Models

OpenFormosa-Base first, then ASR, TTS, OCR.

The first OpenFormosa plan is a Taiwan-rooted pretrain base model, with ASR, TTS, and OCR released as task-specific branches on top of that shared backbone.

Pretrain base model

OpenFormosa-Base

A shared Taiwan-rooted foundation model should learn local text, speech transcripts, pronunciation notation, forms, receipts, addresses, and layout conventions before task-specific fine-tuning.

One shared backbone. ASR correction, TTS normalization, OCR extraction, and evaluation tools should reuse the same tokenizer and Taiwan knowledge.
Pretrain before demos. Small demos matter, but the public roadmap should name the base model that makes those demos coherent.
Auditable training inputs. Training summaries should only reference inputs already cleared before a run; this site is not an intake channel.

A model family people can remember.

The animal names are not decoration. They turn the model family into a readable system: same OpenFormosa bag, different task character, clear Taiwan memory.

Base

Taiwan Barbet · Barbet

記得住台灣

The five-color bird: a multimodal, multi-capability base model that holds Taiwan context.

OpenFormosa BlackBear-ASR — Formosan black bear woven-bag icon

ASR

Formosan Black Bear · BlackBear-ASR

聽得懂台灣

A steady listener for Taiwan Mandarin and Taigi/Hakka accents.

OpenFormosa BlueMagpie-TTS — Taiwan blue magpie woven-bag icon

TTS

Taiwan Blue Magpie · BlueMagpie-TTS

說得出台灣

A living voice for Taiwan pronunciation, Bopomofo, Tailo, local terms, prosody, and style control.

OpenFormosa SikaDeer-OCR — Formosan sika deer woven-bag icon

OCR

Formosan Sika Deer · SikaDeer-OCR

讀得懂台灣

A careful eye for receipts, forms, tables, menus, addresses, layout parsing, and structured extraction.

The point is not another chatbot.

OpenFormosa-Base is meant to be the shared Taiwan AI layer: tokenizer, local language memory, long-context document handling, task adapters, and evaluation rules in one reusable system.

Context

Taiwan is not a translation patch

Traditional Chinese is only the surface. The model must learn Taiwan Mandarin, Taigi traces, Hakka traces, Bopomofo, Tailo, local terms, public documents, and social writing styles.

Scale

1B is a deployable layer

The goal is not to beat every giant model. The goal is a compact base that schools, labs, startups, local venues, and enterprises can run, adapt, and audit.

Open

Open source is a trust mechanism

Tokenizer specs, evaluation sets, model cards, data gates, and downstream recipes should be inspectable so the project can be improved instead of merely marketed.

Architecture

Shared backbone, separate adapters

Audio and vision should not crush the 1B text model. ASR, TTS, and OCR connect through adapters or heads while sharing the same Taiwan-aware language core.

Technical route: Taiwan-Omni-1B.

Not a fine-tune of a foreign model. OpenFormosa is designed end to end — architecture, tokenizer, data, long context, post-training, and downstream adapters.

OpenFormosa tokenizer — Formosan pangolin woven-bag icon

Taiwan multilingual tokenizer IP 01 · Tokenizer · Pangolin

Optimized for Taiwan Traditional Chinese while keeping multilingual coverage — Bopomofo, Tailo, POJ, Taigi Han characters, Hakka terms, code-switching, and code.
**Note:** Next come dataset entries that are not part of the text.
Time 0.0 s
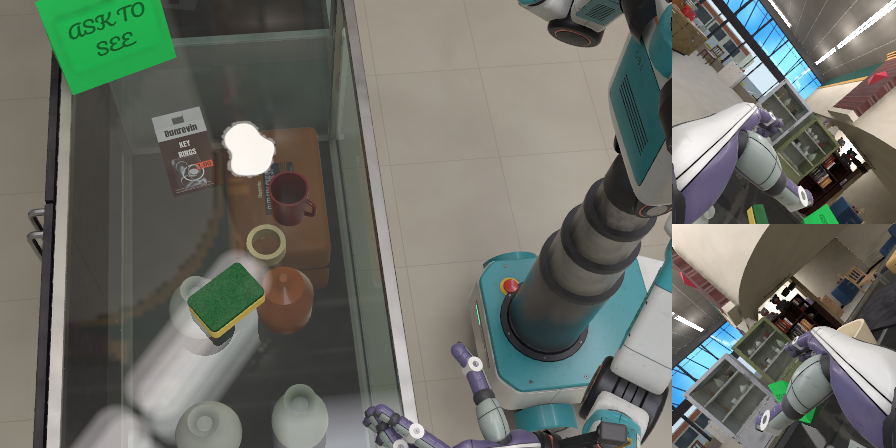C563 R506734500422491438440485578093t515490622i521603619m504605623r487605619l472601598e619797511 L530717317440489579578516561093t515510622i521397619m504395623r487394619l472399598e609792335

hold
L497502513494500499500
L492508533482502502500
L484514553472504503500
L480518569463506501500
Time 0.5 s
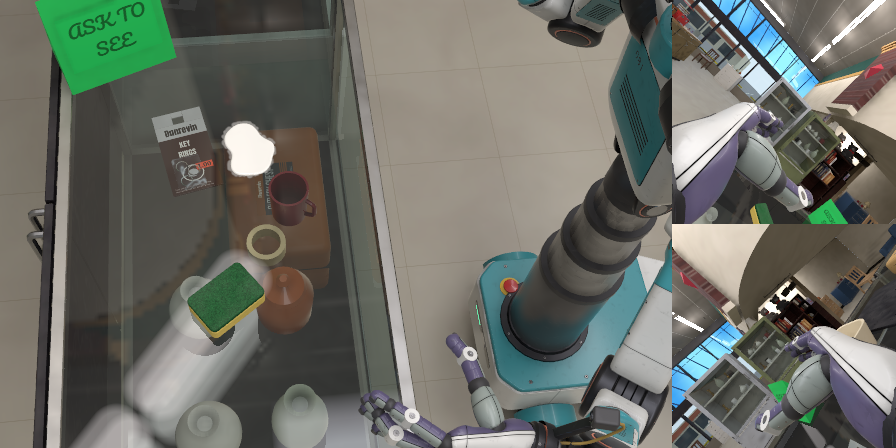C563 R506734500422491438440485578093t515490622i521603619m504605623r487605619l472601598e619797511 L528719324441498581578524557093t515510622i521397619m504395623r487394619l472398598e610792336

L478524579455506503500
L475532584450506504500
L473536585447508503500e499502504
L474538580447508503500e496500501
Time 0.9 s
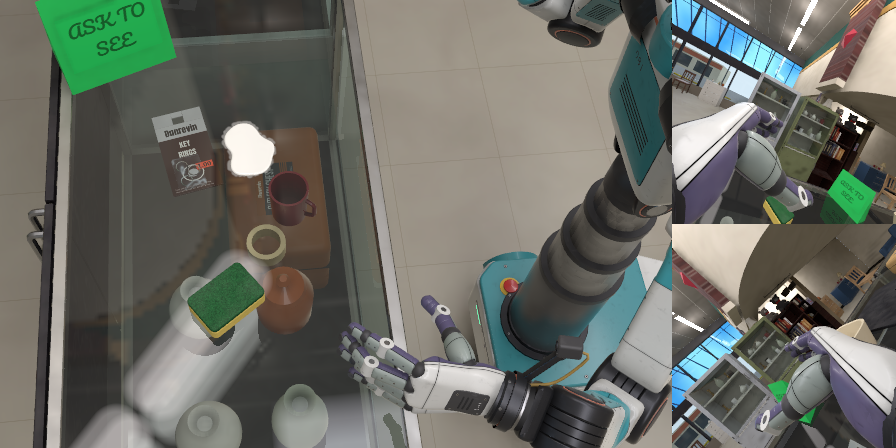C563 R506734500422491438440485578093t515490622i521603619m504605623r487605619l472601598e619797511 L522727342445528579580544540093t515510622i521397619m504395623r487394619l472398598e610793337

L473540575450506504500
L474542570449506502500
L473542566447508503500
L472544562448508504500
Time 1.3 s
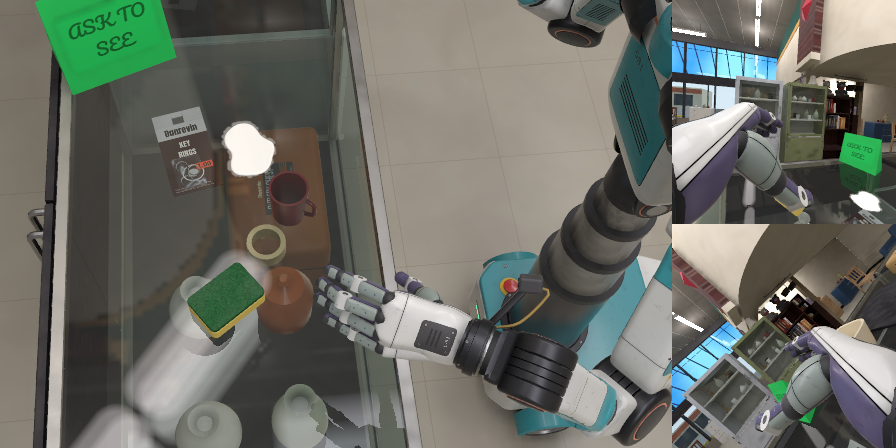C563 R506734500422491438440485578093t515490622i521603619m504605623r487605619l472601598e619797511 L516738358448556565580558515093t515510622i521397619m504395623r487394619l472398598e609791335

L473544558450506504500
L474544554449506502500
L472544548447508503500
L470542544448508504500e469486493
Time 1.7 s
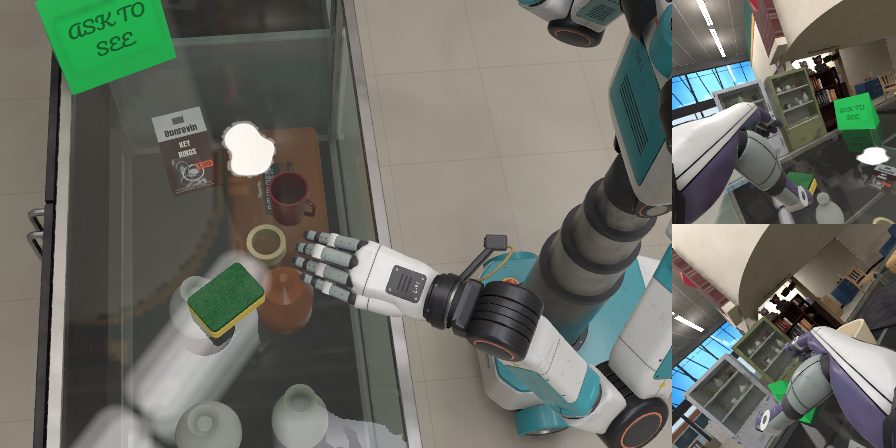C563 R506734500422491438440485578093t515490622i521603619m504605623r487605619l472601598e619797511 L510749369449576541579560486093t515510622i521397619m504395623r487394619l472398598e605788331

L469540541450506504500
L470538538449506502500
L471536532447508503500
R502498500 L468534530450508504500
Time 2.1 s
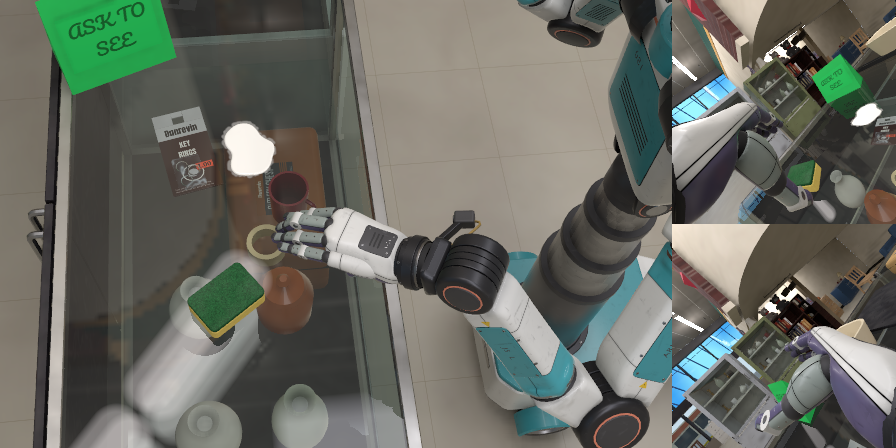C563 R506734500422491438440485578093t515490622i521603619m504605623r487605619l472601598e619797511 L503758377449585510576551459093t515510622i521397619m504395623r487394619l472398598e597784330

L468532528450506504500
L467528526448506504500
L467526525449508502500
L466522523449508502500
The goal is not the largest vocab but the best token efficiency for Taiwan text, so the same 128K context holds more real content.

1B compact backbone Core · Backbone

A compact decoder-only model that is deployable, fine-tunable, and private-deployable — a shared language hub for ASR, TTS, OCR, and VLM. A MiniCPM-style core with GQA, 128K context, MTP, reasoning modes, and specialist distillation.
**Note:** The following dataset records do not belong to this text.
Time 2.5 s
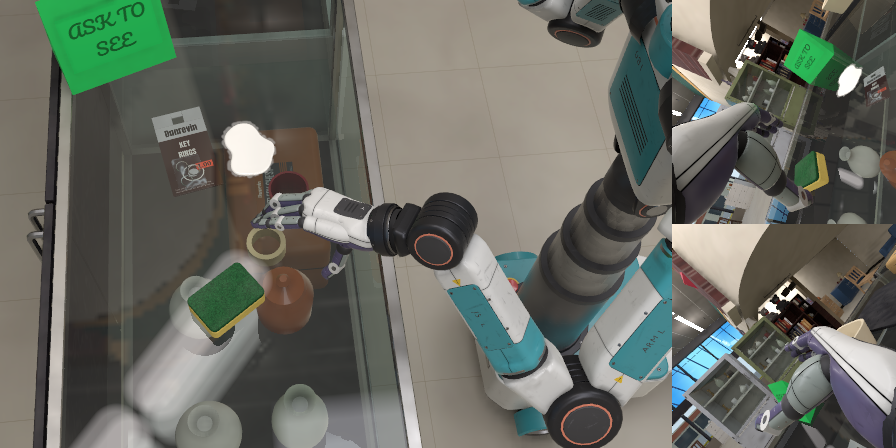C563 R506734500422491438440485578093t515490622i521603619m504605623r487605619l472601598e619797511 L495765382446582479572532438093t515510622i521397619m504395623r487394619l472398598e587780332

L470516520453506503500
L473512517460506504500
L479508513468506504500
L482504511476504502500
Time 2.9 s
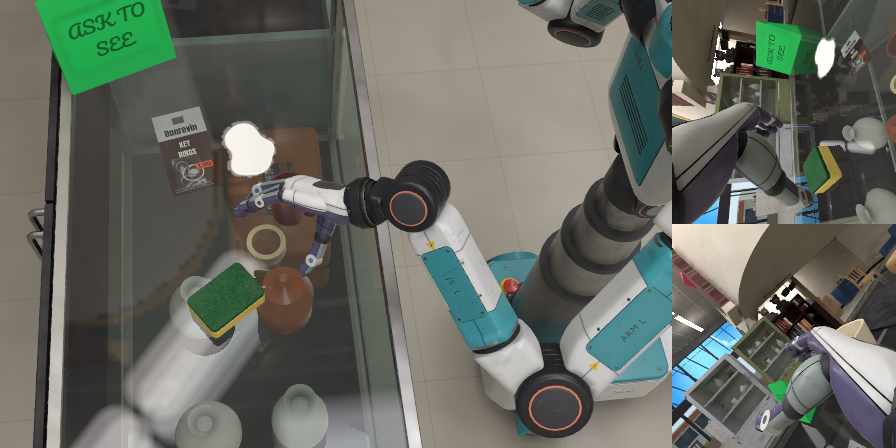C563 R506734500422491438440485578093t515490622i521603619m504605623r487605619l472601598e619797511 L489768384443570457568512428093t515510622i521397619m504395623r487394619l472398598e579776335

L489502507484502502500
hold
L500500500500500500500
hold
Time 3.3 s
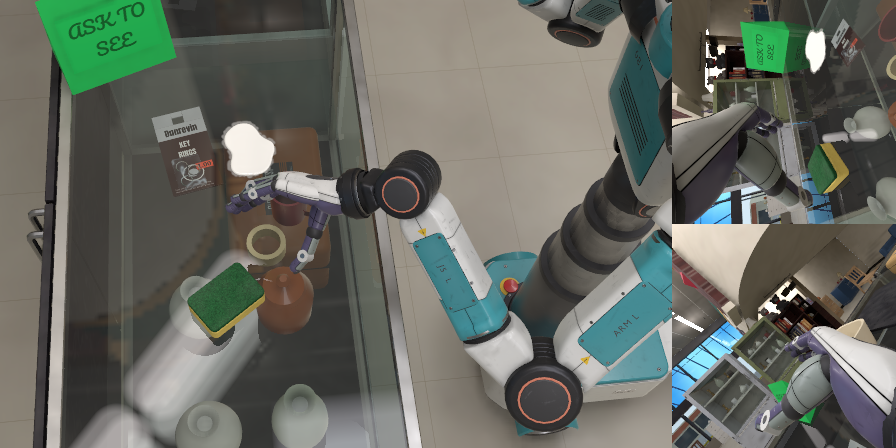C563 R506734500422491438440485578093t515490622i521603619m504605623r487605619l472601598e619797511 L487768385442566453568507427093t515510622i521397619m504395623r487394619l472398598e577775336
Long context Context · 128K → 1M

128K as production-grade context for long transcripts, document summaries, multi-document RAG, and Taiwan regulation and official-letter QA. 1M as a research branch using compressed memory, sparse attention, local windows, and prefix cache for long-text retrieval and agent memory.
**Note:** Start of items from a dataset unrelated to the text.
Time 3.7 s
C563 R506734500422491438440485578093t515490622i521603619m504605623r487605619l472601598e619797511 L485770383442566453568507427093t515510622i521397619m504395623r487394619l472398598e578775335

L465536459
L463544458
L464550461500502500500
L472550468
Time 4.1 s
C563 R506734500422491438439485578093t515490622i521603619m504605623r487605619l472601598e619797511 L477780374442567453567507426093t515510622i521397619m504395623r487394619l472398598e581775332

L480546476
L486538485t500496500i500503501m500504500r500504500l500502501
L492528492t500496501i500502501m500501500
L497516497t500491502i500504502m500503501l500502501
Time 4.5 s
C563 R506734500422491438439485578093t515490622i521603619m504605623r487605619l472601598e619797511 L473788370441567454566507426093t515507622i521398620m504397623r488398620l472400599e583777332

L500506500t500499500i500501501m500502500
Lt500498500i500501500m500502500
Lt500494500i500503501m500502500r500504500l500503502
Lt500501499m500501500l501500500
ASR / TTS / OCR adapters Multimodal · Adapters

A shared text backbone; speech and vision connect through adapters, projectors, and separate heads. The three tasks share Taiwan language understanding while keeping their own data and heads — so the 1B core is not crushed by audio or image tokens, and each task iterates independently.

Design principles

Task-first: ASR, TTS, and OCR are practical entry points for Taiwan AI infrastructure.
Evidence-first: scores, raw outputs, and error analysis before public claims.
Private-by-default enterprise data: customer data is not used for a general model unless explicitly opted in.
Open core: tokenizer, evaluation scripts, model cards, benchmark artifacts, and tooling should be open whenever possible.